Dry powder malt extract or wort saved from the boil ("gyle") can also be used instead of corn sugar. However, there are risks with priming with malt or gyle. For example, lager made from yeast strains that give fruity flavors at higher temperatures must not be allowed to carbonate at temperatures above those used for primary fermentation, when primed with malt or gyle, or fruity flavors will develop. Generally it is better to prime lagers with corn sugar.
Corn sugar should be added to water and boiled for at least five minutes before being added to the racked beer. This sanitizes everything and also pre-dissolves the sugar for easier use by the yeast.
Primed beers should be stored for at least two weeks at temperatures between 60-70 degrees to permit the yeast to work. Beers made with lager yeast and primed with malt or gyle should be stored at 50-55 degrees for about a month to prime. Lager beers that have been lagered for long periods (4-6 months) may require a longer period to prime, or, in some cases, a fresh repitching of yeast.
Bottling (or kegging) is the process of transferring the primed, finished beer into the pressure vessel (bottle or keg) so it can prime to the proper carbonation level.
Bottling is similar to racking and many of the same problems can develop, particularly if oxygen is introduced during the bottling process. Avoid using auto-shut-off bottle fill tubes if they splash excessively.
PROBLEMS WITH BOTTLING
can occur if the beer is splashed or oxidized, if the bottles are over or underfilled, or if the bottle caps are not properly sanitized.

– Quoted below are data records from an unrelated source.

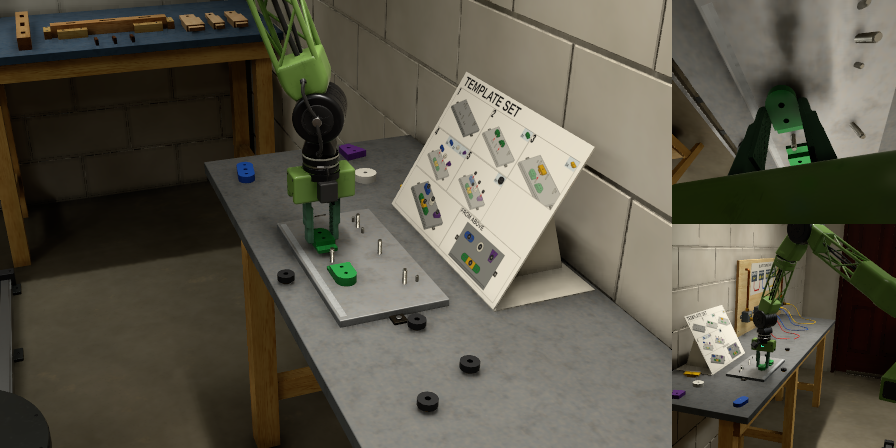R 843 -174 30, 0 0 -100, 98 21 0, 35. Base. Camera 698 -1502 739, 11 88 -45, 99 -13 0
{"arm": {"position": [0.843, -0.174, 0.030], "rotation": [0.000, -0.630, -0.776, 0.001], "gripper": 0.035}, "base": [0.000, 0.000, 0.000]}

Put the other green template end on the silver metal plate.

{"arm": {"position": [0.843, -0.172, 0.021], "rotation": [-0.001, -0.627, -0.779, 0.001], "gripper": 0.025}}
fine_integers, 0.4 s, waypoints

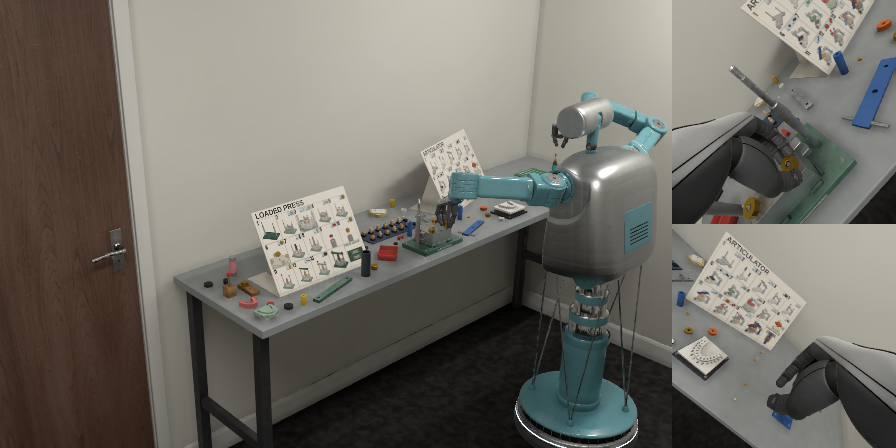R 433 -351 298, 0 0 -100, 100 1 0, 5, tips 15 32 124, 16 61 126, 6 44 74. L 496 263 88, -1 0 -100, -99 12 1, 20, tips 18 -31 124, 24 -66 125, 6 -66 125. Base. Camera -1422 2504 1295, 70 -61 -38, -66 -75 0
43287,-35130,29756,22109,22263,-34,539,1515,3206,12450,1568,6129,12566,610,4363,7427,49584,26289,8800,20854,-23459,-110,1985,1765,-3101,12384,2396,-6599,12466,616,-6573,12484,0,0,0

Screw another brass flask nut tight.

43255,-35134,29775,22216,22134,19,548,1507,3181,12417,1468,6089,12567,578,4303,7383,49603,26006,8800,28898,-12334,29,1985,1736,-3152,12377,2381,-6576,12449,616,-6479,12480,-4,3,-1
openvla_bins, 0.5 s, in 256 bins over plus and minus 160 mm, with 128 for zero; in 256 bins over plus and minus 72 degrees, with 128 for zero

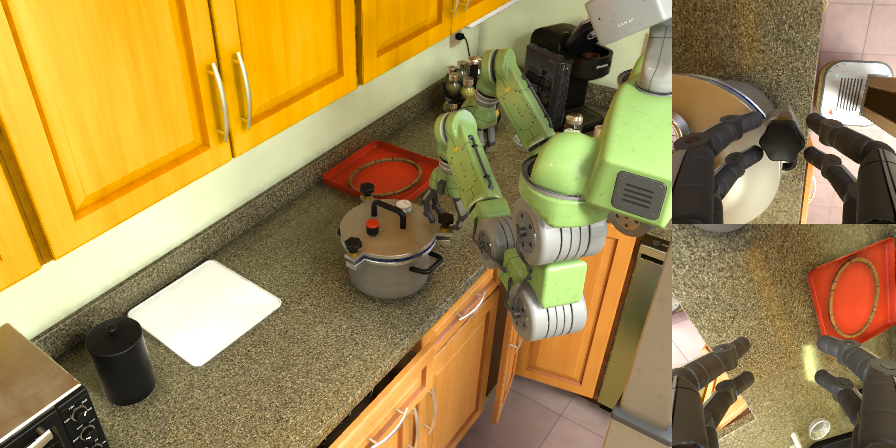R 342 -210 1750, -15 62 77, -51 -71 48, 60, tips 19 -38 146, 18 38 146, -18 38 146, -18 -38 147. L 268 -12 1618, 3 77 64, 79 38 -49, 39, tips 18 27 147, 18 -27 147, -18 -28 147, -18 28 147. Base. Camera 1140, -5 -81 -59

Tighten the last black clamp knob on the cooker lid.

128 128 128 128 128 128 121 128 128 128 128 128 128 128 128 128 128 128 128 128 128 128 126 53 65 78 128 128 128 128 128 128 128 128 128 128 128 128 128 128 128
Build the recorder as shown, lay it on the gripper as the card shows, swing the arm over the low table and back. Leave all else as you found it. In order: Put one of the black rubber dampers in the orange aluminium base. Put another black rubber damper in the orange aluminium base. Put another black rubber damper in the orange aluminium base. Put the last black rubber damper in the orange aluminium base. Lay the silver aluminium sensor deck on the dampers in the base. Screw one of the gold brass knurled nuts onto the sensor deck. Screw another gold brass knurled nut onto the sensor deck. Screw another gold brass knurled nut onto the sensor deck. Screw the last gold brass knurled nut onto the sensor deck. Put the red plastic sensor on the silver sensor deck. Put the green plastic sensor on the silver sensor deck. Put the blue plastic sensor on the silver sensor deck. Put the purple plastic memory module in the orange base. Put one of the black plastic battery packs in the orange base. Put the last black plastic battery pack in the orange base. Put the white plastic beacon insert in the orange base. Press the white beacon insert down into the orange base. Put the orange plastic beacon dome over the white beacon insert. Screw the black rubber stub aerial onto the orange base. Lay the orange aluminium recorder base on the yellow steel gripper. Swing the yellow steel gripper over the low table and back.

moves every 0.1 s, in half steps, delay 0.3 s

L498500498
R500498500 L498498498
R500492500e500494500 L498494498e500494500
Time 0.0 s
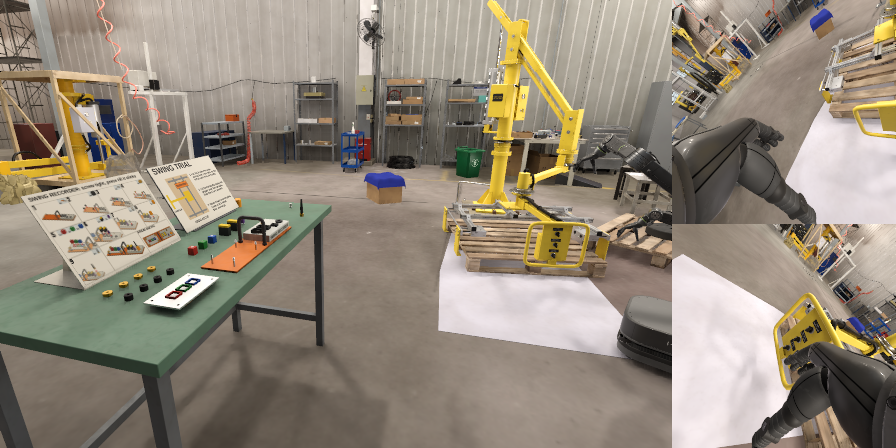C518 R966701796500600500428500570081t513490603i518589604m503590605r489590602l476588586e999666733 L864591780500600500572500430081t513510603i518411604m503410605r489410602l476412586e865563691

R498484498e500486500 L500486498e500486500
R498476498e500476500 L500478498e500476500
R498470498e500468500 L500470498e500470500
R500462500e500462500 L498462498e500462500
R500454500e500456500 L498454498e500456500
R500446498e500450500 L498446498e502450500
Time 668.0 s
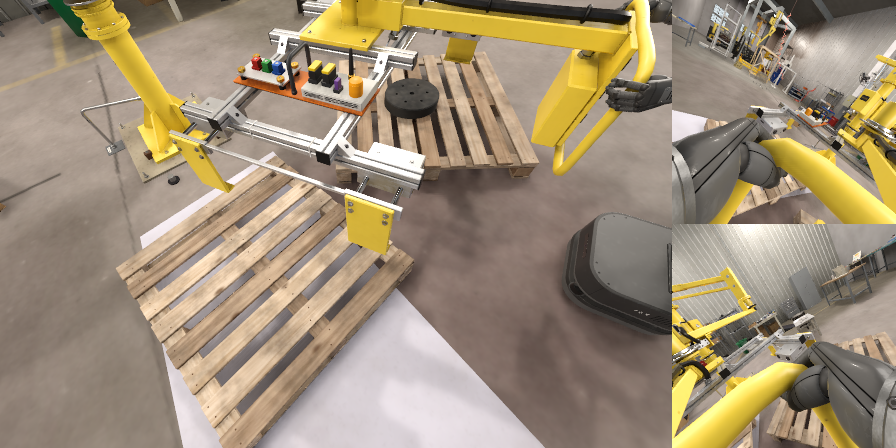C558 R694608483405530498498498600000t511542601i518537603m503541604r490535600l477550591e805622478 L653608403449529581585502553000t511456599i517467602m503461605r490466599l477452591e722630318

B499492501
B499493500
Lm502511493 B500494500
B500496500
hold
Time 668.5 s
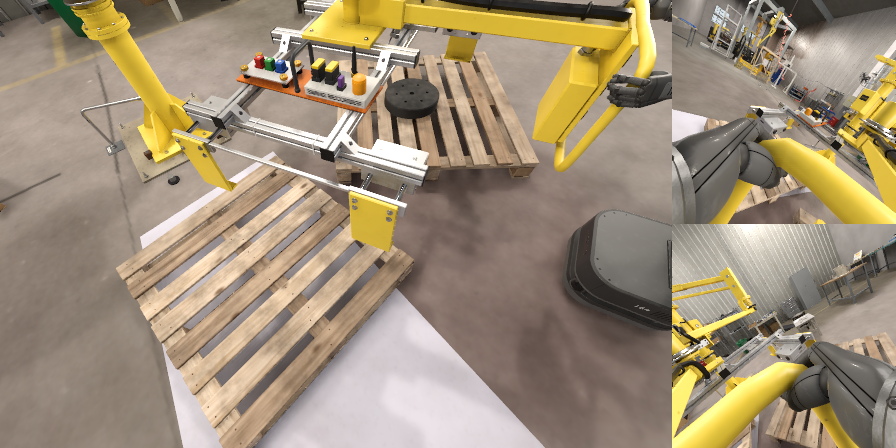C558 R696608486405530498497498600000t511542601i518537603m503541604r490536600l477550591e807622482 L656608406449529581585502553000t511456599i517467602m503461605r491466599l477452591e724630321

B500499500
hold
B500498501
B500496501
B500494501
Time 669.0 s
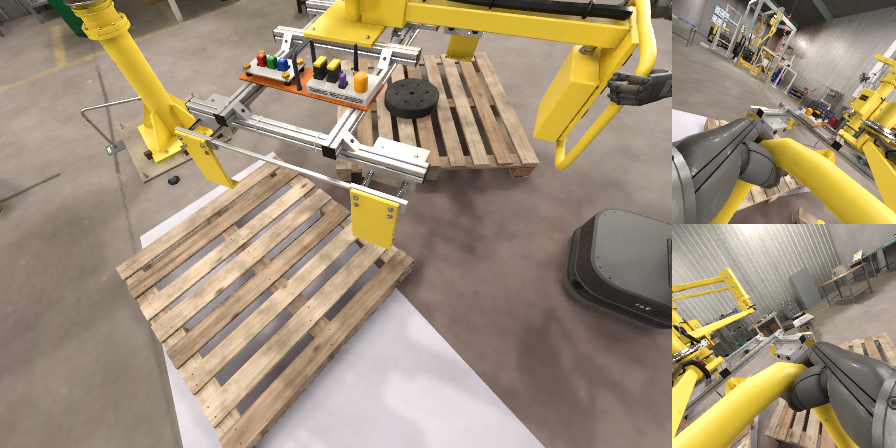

The optimal fill level in a beer bottle has the liquid level about one inch below the lip of the bottle. Insufficient head space will interfere with the natural carbonation process and result in undercarbonated beer. Too much head space will permit excessive oxygen to dissolve in the beer, resulting in off flavors.
Caps should be boiled in water at least two minutes before use. This sanitizes them and softens the plastic sealing material, insuring a better closure.
Flushing bottles with CO2 gas both before filling and before capping is a technique used by some brewers, especially those with kegging systems. Flushing greatly reduces the chances of oxidation damage in bottled beer.
Beer should be stored in a dark, constant temperature environment. After the beer has primed, the colder the storage the better. Cold storage greatly increases the life of fresh beer. Beer should not be subjected to rapid or large temperature variations, heat above 70 degrees, or strong light.
PROBLEMS WITH STORING
generally result from high temperatures or rapid temperature fluctuations. High temperature (>70 degrees) storage will result in premature "staling", with sherrylike and oxidized tastes appearing after only a few months. Autolysis of the sediment, especially combined with any starches or proteins in the beer, will be accelerated and may turn a beer thats been perfect for months into a gusher or a bomb. Rapid temperature fluctuations accelerate the effects of high-temperature staling. Intense light (sunlight) will result in skunky flavors.
The ideal storage location for beer is a constant-temperature cellar or a refrigerator (if you cellar goes above 70 degrees in the summer).